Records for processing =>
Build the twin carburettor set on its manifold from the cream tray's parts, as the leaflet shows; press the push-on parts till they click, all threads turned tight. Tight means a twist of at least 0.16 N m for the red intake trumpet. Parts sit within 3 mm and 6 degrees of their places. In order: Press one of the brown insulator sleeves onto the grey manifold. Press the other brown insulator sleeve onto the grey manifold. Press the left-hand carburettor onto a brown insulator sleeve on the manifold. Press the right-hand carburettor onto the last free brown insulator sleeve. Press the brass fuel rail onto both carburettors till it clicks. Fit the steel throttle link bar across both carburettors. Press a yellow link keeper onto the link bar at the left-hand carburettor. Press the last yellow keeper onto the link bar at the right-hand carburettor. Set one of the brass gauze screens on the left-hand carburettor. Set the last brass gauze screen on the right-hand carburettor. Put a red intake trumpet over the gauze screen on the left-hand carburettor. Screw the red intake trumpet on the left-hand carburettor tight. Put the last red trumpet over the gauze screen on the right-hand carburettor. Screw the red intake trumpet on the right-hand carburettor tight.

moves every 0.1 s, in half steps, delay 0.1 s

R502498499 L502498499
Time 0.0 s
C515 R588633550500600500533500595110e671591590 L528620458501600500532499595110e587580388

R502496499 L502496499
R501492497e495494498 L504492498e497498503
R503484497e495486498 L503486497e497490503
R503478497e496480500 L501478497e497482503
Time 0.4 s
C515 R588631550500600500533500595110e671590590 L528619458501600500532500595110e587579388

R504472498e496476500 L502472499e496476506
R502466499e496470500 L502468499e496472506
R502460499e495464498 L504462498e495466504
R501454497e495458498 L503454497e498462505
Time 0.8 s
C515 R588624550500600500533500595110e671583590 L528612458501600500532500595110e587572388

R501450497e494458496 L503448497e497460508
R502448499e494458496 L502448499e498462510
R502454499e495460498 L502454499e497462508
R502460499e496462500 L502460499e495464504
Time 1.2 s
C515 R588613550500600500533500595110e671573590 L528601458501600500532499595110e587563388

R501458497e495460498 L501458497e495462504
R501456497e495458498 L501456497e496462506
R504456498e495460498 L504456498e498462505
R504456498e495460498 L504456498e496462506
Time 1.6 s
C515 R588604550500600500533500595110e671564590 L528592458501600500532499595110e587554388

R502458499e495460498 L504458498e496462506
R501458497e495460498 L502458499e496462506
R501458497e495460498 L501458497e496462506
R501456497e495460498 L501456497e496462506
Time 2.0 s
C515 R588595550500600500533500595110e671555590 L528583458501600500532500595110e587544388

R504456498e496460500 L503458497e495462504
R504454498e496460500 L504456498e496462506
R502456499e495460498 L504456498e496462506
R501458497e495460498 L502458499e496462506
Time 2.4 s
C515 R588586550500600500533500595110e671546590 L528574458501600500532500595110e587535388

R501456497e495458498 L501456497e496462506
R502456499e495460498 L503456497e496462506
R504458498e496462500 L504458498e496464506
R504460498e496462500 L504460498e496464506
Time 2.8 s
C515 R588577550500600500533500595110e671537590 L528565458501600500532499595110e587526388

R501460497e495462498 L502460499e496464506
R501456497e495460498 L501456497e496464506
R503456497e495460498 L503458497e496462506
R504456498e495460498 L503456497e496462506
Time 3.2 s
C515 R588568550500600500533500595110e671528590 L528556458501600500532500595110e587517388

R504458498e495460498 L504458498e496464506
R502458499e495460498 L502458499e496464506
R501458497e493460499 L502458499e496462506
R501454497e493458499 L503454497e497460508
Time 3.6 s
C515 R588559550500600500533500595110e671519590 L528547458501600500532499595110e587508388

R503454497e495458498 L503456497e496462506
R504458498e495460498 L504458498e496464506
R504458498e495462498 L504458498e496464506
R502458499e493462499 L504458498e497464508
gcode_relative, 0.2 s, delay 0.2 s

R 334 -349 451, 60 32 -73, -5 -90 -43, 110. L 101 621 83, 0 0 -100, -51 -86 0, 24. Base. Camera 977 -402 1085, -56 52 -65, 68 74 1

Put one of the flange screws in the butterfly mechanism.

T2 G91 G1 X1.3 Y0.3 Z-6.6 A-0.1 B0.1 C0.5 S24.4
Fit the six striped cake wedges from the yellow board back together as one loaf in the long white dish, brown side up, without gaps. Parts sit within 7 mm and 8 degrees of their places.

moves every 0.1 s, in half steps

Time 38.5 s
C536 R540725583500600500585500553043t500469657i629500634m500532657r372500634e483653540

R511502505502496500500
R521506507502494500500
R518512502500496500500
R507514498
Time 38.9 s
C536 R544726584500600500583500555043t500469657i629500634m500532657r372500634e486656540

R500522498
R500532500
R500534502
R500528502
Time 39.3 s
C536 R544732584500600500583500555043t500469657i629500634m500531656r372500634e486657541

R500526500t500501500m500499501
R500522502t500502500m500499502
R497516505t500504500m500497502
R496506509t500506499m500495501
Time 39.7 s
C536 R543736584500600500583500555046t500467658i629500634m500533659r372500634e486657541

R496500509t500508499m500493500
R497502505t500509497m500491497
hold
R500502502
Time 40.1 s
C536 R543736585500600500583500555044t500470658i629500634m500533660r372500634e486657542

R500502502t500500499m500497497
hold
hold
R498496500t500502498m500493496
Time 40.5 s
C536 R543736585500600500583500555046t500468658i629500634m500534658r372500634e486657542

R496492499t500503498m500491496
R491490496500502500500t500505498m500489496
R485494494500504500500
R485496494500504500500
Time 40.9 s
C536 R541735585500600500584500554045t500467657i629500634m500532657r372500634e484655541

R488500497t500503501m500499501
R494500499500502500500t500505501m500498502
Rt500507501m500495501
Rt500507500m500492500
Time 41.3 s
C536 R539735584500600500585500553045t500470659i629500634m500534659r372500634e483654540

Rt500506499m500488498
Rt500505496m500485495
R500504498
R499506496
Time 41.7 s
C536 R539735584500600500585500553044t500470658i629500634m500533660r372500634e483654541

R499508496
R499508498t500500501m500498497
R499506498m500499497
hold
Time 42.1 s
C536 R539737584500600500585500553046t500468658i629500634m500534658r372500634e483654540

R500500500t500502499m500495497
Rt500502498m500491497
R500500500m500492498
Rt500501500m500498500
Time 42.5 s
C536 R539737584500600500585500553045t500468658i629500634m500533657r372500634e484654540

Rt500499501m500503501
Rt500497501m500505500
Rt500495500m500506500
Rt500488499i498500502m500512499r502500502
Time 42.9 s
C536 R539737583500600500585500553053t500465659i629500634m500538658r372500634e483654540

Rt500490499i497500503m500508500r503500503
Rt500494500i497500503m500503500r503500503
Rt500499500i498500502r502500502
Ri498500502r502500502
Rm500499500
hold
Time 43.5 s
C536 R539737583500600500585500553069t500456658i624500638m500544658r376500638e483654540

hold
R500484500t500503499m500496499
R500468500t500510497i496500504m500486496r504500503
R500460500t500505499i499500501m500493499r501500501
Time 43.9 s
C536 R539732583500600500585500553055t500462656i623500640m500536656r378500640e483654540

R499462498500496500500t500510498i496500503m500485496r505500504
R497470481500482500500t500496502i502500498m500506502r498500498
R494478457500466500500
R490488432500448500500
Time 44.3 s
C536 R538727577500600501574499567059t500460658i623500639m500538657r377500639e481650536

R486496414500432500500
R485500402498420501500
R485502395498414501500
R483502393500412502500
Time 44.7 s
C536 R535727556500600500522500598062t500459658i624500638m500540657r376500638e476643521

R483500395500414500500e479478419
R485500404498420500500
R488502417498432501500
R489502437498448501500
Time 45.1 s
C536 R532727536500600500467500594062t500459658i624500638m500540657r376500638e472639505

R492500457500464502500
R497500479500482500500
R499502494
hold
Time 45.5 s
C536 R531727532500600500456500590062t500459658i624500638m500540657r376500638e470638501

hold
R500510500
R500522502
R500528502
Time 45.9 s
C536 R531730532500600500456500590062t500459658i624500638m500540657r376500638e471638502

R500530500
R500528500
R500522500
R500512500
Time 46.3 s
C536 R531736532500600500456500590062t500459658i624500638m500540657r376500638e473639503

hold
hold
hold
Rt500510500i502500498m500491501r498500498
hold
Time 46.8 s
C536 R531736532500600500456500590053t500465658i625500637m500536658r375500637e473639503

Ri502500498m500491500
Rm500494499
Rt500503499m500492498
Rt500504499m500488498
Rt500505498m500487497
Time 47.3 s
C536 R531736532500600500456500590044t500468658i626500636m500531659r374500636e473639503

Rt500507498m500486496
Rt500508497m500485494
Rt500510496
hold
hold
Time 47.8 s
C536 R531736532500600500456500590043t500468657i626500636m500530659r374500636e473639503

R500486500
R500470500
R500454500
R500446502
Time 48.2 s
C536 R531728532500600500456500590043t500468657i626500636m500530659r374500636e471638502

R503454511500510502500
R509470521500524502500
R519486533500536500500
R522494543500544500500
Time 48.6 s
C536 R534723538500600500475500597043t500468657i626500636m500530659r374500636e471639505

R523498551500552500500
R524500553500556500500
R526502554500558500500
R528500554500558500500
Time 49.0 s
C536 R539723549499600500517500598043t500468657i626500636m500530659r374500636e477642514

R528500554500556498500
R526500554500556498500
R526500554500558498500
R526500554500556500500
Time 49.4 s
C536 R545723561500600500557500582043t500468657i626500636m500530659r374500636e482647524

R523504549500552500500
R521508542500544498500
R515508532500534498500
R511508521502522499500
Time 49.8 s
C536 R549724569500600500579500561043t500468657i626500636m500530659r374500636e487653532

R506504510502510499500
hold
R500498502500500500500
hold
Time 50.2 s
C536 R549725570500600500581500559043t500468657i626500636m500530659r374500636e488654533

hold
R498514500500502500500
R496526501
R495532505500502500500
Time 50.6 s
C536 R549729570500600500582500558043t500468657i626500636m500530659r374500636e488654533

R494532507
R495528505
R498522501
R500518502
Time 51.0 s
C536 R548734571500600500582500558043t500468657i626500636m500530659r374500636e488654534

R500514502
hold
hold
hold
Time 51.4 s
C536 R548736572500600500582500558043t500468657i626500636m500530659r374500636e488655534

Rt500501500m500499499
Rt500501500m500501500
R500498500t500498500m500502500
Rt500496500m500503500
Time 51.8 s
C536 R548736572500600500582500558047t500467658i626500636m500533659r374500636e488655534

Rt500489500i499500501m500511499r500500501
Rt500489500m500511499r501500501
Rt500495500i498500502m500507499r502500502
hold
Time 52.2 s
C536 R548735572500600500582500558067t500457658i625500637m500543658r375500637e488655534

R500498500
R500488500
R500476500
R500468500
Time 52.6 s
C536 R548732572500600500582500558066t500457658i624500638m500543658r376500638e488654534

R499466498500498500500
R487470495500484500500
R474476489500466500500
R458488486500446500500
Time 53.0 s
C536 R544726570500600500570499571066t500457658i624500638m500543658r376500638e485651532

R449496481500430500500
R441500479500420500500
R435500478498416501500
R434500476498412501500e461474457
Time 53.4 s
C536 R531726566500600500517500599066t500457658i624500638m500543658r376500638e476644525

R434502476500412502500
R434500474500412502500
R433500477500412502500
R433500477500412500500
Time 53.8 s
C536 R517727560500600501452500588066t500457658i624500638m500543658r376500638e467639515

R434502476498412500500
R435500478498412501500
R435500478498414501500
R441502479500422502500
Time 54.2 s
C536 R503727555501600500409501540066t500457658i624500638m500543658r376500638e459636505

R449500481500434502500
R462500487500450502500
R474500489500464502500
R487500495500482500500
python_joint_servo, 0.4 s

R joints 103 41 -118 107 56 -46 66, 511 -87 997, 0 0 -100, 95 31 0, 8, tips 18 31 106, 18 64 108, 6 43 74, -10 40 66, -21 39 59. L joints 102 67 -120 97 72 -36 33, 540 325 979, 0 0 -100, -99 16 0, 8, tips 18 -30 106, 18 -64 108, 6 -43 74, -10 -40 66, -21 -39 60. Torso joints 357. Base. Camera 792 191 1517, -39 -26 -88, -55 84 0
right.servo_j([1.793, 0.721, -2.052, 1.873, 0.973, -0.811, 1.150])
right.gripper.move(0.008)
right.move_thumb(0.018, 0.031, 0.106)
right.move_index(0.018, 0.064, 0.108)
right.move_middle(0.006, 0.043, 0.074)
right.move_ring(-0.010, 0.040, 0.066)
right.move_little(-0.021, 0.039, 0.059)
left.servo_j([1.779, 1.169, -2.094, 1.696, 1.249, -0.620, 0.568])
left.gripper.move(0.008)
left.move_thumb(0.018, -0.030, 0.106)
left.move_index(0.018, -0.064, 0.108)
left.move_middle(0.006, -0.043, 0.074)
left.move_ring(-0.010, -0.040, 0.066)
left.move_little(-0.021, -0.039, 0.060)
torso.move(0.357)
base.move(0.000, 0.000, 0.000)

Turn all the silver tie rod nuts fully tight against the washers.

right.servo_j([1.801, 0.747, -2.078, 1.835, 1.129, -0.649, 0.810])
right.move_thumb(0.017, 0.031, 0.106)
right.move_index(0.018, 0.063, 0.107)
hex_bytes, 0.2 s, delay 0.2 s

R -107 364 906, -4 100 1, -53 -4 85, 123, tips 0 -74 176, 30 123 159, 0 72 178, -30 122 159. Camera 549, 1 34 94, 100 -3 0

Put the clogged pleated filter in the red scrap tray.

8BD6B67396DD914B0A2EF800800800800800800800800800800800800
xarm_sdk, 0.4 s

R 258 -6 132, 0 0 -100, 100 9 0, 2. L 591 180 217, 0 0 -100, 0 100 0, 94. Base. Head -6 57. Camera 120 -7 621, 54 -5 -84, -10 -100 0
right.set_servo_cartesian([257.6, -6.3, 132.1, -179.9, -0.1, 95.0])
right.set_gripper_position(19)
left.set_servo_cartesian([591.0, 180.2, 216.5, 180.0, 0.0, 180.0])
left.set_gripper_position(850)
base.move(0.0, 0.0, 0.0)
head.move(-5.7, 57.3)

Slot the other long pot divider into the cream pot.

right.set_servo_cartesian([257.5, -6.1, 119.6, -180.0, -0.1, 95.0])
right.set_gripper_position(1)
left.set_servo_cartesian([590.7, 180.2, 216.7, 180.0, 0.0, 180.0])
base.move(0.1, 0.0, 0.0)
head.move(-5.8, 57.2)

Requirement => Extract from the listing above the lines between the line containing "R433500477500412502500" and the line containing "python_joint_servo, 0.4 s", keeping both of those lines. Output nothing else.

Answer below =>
R433500477500412502500
R433500477500412500500
Time 53.8 s
C536 R517727560500600501452500588066t500457658i624500638m500543658r376500638e467639515

R434502476498412500500
R435500478498412501500
R435500478498414501500
R441502479500422502500
Time 54.2 s
C536 R503727555501600500409501540066t500457658i624500638m500543658r376500638e459636505

R449500481500434502500
R462500487500450502500
R474500489500464502500
R487500495500482500500
python_joint_servo, 0.4 s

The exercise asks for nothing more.